For traffic lights, there are two types of traffic lights: located on the sidewalk (low one) and located on the road (high one), which need to be recognized through following two urban rules (see Fig. 5):

  1. (1).

    If the traffic light is surrounded by the sky, a ray (right red solid line in Fig. 5(b)) can be cast from the centroid of the segmented traffic light region downwards the road. If the distance between centroid and road surface is far more than twice the height of the tallest pedestrian (blue solid line in Fig. 5(b)), it can be inferred that this traffic light is at the road junction (i.e. high one), and its height is about 7 m (another urban rule, searched from the Internet).

  2. (2).

    If the traffic light is surrounded by the buildings, a similar ray (left red solid line in Fig. 5(b)) can be cast from the centroid of the segmented traffic light region downwards the sidewalk. If the distance between centroid and sidewalk surface is less than or equal to twice the height of the tallest pedestrian, it can be inferred that this traffic light is located on the sidewalk (i.e. low one), and its height is about 4 m.

Fig. 5
figure 5

Discrimination of different types of traffic lights based on urban grammar, which includes two rules.

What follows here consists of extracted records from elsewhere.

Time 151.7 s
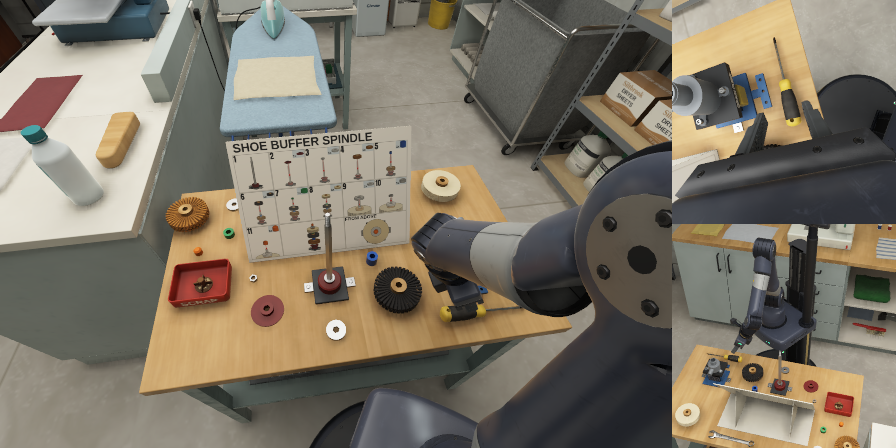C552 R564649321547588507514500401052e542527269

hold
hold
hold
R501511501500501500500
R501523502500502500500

Rule1: (1) Surrounded by sky; (2) Distance > > height of 2 × max_pedestrian. Rule2: (1) Surrounded by buildings; (2) Distance <= height of 2 × max_pedestrian

In fact, Rule1 implies an “up and down” relationship, that is, traffic lights are surrounded by the sky and the sky is above the high traffic lights. Similar to Rule1, Rule2 also implies a “front and back” relationship, that is, the low traffic light is surrounded by buildings and buildings are behind the low traffic light.

As we can see from Rule2, sidewalks are very important for our judgment. But in many cases, sidewalks are divided into multiple independent “blocks” by the pedestrian (as shown in Fig. 6(b)) according to the results of image semantic segmentation. In this case, it is necessary to judge whether the adjacent independent “sidewalk blocks” meet a certain distance threshold based on another empirical knowledge (i.e. the sidewalks on the same side are connected, Rule3). If within this distance threshold, they are considered to be connected. Furthermore, many images do not capture the view of the whole intersections, but just a part of them as shown in Fig. 6(a). According to the urban rules, low traffic lights on the sidewalks tend to appear in pairs (Rule4). As long as there is a low traffic light on one side of the road, there definitely has another one on the other side of the road. This gives our topological binary tree the ability to reason.

Fig. 6
figure 6

a Only part of the intersection is photographed, and Rule4 is summarized: low traffic lights appear in pairs. b A sidewalk is divided into multiple “blocks” by pedestrians, and Rule3 is summarized: the sidewalks on the same side are connected

Of course, there are also urban rules applicable to traffic signs. Since the study area of this paper is Berlin, Germany, we find that traffic signs at road intersections follow such patterns (Rule5, see Fig. 7): they either appear alone, or are usually close to the low traffic light above or both up and down, or arrange together. These are intrinsic combination patterns, and the distance between centroids of the internal objects of the combined pattern is within a small threshold.

Fig. 7
figure 7

Four combined patterns of traffic signs and lights

Finally, for each image in the image sequence, an ATBT can be established according to the results both from semantic segmentation and traffic sign detection/classification. The left subtree of the root node corresponds to the left side of the road, and the right subtree corresponds to the right side of the road. Additionally, for the convenience of computation, the node number of the tree is strictly in accordance with the node number of the complete binary tree. The left-right or top-bottom relationship between nodes is determined by the position of their centroids.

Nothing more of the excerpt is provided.